The Giant Mountains (Riesengebirge) brought up vague childhood memories of a mountain spirit called Rübezahl and they definitely cast their spell on us. We didn’t meet Rübezahl – or at least we didn’t recognise him – but we are enchanted by the beautiful mountain panorama with alpine vegetation around the highest peak Śnieżka (Schneekoppe) and outstanding granite formation along the mountain pass towards Śnieżne Kotły (Schneegruben), deep, roundish pits formed by glaciers. This mountain range stretches East to West along north of the Czech Republic and the south-west of Poland with beautiful scenery and landscapes that remind more of Scotland or Scandinavia than the Alps. The harsh continental climate effects also the vegetation. The tree line is only at 1250-1350 meters and is followed by a sub-alpine vegetation zone with knee timber, mat-grass meadows and subarctic high moors. Along the ridges there are many weathered blocks of granite which look like sculptures or even statues – very charming.
Hiking in the Giant Mountains in pictures – for references and route follow numbers of the 36 pictures on maps below.
Yoeri and I enjoyed the luxury that our longtime friend Kati who grew up in Jelenia Góra in the valley below and has been hiking in Karkonosze (Giant Mountains) countless times organised everything from transport, to overnight stays, routes and great additional hiking company with Kerstin. If Kati ever starts a travel business I happily rate her 5* and send her all interested parties.
It took me more than 10 years to finally go hiking with Kati in Poland. Hopefully we are able to put together another trip before another 10 years pass by. In any case, it was lovely to be out and about so much and it is very interesting to see how quickly even ocean creatures like us can build up a bit of stamina in the mountains; and not just any mountains „Giant Mountains“ after all (for German readers: Zwei Wasserratten in den Bergen).

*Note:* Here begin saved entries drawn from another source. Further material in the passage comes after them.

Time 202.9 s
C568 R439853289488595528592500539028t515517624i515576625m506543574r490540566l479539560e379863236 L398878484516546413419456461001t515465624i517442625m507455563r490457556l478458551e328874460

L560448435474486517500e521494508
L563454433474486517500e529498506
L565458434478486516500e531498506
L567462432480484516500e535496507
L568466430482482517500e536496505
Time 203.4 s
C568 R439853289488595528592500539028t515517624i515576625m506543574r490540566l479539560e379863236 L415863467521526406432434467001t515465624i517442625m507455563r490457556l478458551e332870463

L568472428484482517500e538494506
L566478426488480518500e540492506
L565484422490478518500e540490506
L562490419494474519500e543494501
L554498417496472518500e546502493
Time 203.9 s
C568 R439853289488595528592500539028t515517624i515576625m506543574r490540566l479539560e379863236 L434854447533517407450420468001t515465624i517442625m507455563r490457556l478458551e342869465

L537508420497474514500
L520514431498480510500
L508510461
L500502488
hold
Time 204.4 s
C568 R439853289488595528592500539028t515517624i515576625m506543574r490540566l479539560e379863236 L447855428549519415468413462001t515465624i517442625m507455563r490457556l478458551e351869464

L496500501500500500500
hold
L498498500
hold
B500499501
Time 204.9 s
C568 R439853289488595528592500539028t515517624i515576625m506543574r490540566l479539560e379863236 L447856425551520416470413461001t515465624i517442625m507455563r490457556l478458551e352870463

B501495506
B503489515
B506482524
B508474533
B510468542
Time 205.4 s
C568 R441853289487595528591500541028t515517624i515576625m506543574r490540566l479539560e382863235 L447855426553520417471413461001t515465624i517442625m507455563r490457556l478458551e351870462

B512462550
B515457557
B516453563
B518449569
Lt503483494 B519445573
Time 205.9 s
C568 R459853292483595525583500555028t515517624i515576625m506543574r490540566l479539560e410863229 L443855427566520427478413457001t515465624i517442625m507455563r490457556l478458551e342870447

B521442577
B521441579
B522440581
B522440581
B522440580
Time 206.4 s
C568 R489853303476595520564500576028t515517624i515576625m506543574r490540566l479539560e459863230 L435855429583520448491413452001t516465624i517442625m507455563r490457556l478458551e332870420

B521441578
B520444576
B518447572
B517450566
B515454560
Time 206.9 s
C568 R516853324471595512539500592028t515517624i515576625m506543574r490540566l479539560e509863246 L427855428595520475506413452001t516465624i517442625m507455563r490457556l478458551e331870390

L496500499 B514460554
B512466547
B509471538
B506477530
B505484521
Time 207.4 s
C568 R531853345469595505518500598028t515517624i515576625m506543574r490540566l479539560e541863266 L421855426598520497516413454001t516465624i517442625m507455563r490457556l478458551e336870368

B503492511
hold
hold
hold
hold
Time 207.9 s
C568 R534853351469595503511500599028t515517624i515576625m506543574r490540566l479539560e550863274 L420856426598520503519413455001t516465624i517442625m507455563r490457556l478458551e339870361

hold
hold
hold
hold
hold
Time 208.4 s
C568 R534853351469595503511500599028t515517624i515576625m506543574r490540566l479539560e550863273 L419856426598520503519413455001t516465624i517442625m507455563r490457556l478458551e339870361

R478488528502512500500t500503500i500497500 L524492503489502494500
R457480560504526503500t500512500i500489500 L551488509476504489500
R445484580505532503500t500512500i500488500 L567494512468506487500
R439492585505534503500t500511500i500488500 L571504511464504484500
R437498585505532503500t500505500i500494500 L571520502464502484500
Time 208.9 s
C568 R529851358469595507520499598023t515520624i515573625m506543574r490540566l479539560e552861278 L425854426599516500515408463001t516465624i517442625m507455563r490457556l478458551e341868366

Travel route: Train RE2 from Berlin Ostkreuz to Cottbus (Berlin-Brandenburg-Ticket) and train RB65 from Cottbus to Görlitz (Sachsen-Ticket), then we got picked up by car which is the quickest option to get to Jelenia Gora and/or Karpacz where lots of the hiking trails start. Take a look at the map, search online, go and look for Rübezahl (Polish: Liczyrzepa, Czech: Krakonoš) – be it on the Polish or the Czech side of this enchanting mountain range.